Each of the features defined in the data above can also be categorized as a categorical feature since each of them has only two possible values, i.e., in the shape feature, the possible value is round or oval, and in the color feature, the possible value is orange and green, and in the taste feature, the possible value is sour or sweet.

With a Decision Tree algorithm, we could end up with a tree structure that looks like either of these:

Not only the two trees as shown above but there are a lot more tree architectures that you might get. Now the question is, how does a Decision Tree algorithm learn from our data such that it will give us the tree architecture that will do the best job to classify our data?

There are two fundamental things about the Decision Tree learning process:

A Decision Tree algorithm learns by splitting the feature on our data. To decide which feature to split, it will look at the feature with the maximum purity (we will talk about this in detail in the next section)
There are several criteria that we can adjust to stop the splitting of a Decision Tree during the training process:
- When a node consists of only one class (perfect separation between data points with different classes)
- When further splitting of a Decision Tree will violate the maximum depth of the tree that we set in advance
- When the improvement in the information gain is below the threshold value (we will discuss this as well in the next section)
- When the number of data points in a node is not enough or below the threshold value

Now let’s talk about the learning process of a Decision Tree on our data during the training process.

Decision Tree Learning Process

As mentioned above, a Decision Tree algorithm learns by splitting the feature on our dataset. For each feature on our training set, this algorithm tries to find the purest feature (feature with maximum purity value). The feature with the maximum purity value will then act as a root node. After we have a root node, then the second purest feature will be used as the interior node, and so on.

Now the question is, how does a Decision Tree algorithm measure the purity of each feature? Let’s use the toy dataset that we have introduced in the previous section to make it easier to understand the concept behind it.

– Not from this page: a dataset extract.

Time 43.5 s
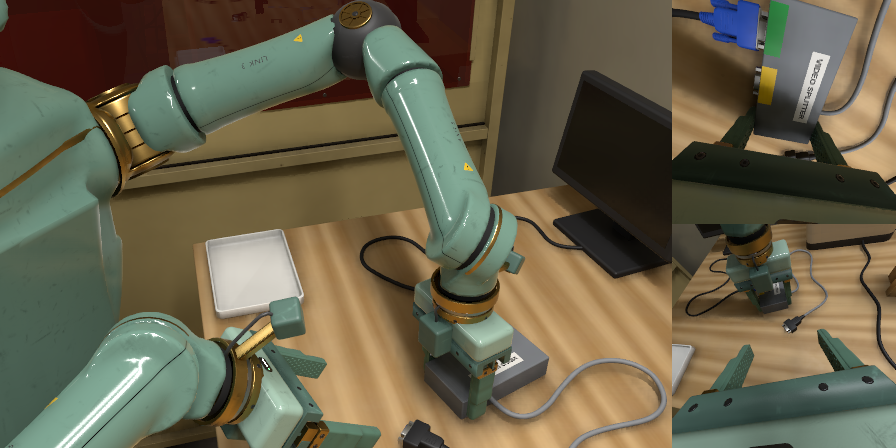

In our toy dataset above, we have in total ten entries, which consist of five mangos and five oranges. Let’s say that the goal of our Decision Tree algorithm is to classify whether a fruit is a mango or not. Thus, we can define the fraction of mangos on our dataset to be something like this:

Fraction of mangos on the dataset of Decision Tree algorithm

p_m = \frac{5}{10}

where p_m is the fraction of our data that can be classified as mango.

To measure the purity of a feature, we then can use the so-called entropy function, which has the following form:

Entropy function in Decision Tree algorithm

In the image above, H(pm) is the entropy function, which measures the impurity of the feature. The higher the entropy function, the higher the impurity of the feature.

If we have a feature that splits our class into two equal proportions (for example, two mangos and two oranges, then p_m value would be 0.5, which in turn results in H(pm) = 1. This means that this feature is impure, and choosing this feature as a root node would be a poor choice.

On the contrary, if a feature splits our class into heavily unequal proportions (for example, one mango and four oranges), the p_m value would be 0.2, which in turn results in a low value of H(pm). This means that this feature is pure and would be a good choice to be used as a root node.

So now the question is, how can we convert a proportion value (i.e p_m) into its entropy function value (i.e H(pm))?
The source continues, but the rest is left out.